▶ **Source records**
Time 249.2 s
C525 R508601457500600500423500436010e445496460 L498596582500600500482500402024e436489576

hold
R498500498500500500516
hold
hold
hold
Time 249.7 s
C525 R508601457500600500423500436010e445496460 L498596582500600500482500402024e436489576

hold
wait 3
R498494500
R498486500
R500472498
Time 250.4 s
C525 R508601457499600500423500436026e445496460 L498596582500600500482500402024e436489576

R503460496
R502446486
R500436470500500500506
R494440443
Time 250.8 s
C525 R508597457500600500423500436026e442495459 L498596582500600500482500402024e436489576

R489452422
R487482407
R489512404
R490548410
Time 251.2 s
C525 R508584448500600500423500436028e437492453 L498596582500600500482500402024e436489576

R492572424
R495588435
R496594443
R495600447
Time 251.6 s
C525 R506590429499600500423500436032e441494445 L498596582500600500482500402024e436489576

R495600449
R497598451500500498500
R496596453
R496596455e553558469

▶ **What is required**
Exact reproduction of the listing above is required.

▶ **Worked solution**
Time 249.2 s
C525 R508601457500600500423500436010e445496460 L498596582500600500482500402024e436489576

hold
R498500498500500500516
hold
hold
hold
Time 249.7 s
C525 R508601457500600500423500436010e445496460 L498596582500600500482500402024e436489576

hold
wait 3
R498494500
R498486500
R500472498
Time 250.4 s
C525 R508601457499600500423500436026e445496460 L498596582500600500482500402024e436489576

R503460496
R502446486
R500436470500500500506
R494440443
Time 250.8 s
C525 R508597457500600500423500436026e442495459 L498596582500600500482500402024e436489576

R489452422
R487482407
R489512404
R490548410
Time 251.2 s
C525 R508584448500600500423500436028e437492453 L498596582500600500482500402024e436489576

R492572424
R495588435
R496594443
R495600447
Time 251.6 s
C525 R506590429499600500423500436032e441494445 L498596582500600500482500402024e436489576

R495600449
R497598451500500498500
R496596453
R496596455e553558469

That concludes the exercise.